1. Initialize Alembic (Steps 1–4) and author a **baseline** migration whose `upgrade()` creates the *current* schema (autogenerate against an empty DB, or hand-write it to match what `create_all` produced).
2. On the **existing** `create_all`'d DB, run `alembic stamp head` — this records the DB as already at the baseline revision **without running it** (no `CREATE TABLE` re-executed).
3. From then on, every change is a new revision applied with `upgrade`.

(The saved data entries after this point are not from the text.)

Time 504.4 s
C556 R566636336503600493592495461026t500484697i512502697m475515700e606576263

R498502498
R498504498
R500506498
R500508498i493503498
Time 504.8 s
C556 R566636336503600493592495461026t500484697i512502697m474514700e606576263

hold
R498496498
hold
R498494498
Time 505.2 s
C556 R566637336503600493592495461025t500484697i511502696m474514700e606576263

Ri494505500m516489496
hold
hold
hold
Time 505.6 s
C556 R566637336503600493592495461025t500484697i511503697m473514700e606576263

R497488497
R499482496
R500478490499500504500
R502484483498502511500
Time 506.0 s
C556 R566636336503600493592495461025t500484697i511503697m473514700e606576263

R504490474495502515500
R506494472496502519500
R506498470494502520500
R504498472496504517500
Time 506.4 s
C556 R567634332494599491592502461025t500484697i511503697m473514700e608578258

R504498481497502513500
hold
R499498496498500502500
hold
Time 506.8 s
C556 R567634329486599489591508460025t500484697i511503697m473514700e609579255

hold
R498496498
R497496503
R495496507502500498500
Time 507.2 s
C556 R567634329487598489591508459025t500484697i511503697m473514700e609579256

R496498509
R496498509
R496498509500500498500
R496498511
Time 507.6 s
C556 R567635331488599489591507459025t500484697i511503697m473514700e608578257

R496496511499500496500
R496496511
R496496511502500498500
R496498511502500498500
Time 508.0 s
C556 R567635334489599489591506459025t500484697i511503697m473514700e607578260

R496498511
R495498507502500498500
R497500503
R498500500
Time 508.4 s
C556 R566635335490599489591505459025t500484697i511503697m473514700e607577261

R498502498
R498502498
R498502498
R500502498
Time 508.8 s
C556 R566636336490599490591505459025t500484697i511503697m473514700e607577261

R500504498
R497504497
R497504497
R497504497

`alembic stamp <rev>` writes the `alembic_version` row to mark a revision as applied without executing its body — the bridge from an unmanaged `create_all`'d DB to a managed history.

## Output

Wired Alembic configuration (`alembic.ini` + an `env.py` whose `target_metadata = Base.metadata`, DB URL sourced from the environment, `render_as_batch=True`, and a `naming_convention`) plus reviewed, reversible revision files under `versions/` — written in batch style so one history applies on SQLite, PostgreSQL, and MySQL. The artifact is consumed by the next layer: a deploy step that runs `alembic upgrade head`, or a higher-level pattern (e.g. `sql-job-queue`) that builds on the now-migrated schema.

## Related

- `sqlalchemy` — the data layer this sits on top of: the `DeclarativeBase`/`Mapped` models, `Engine`/URL, sessions, and the cross-dialect ORM gotchas. This skill assumes its `Base.metadata` exists and only wires Alembic to it; `sqlalchemy` uses `create_all()` for dev/test bootstrap and defers the managed-change decision here.
- `sql-job-queue` — job-store/scheduler patterns (ready-set query, atomic lease, fair-share) built on a migrated schema. This skill produces the schema history; it does not teach the queue.
- `pydantic-v2` — app-boundary validation (not DB schema or migrations).

## Progressive disclosure

- `references/alembic-extras.md` — fuller worked migrations: a safe rename (preserving data), a data migration via `op.bulk_insert` / `op.execute`, `batch_alter_table(..., copy_from=..., recreate=...)` for when reflection isn't enough, offline `--sql` mode, and `include_object`/`include_name` to scope autogenerate. **Load when** the in-body snippet isn't enough for a specific migration shape.
- `references/sources.md` — research provenance for this skill. **Load when** verifying a claim's origin or during a fresh review.

## Body budget

- `description` ≤ 1,024 chars.
- Body ≤ ~500 lines / 5,000 tokens.
- Per reference file: warn >10k tokens, error >25k. Total references: warn >25k tokens, error >50k.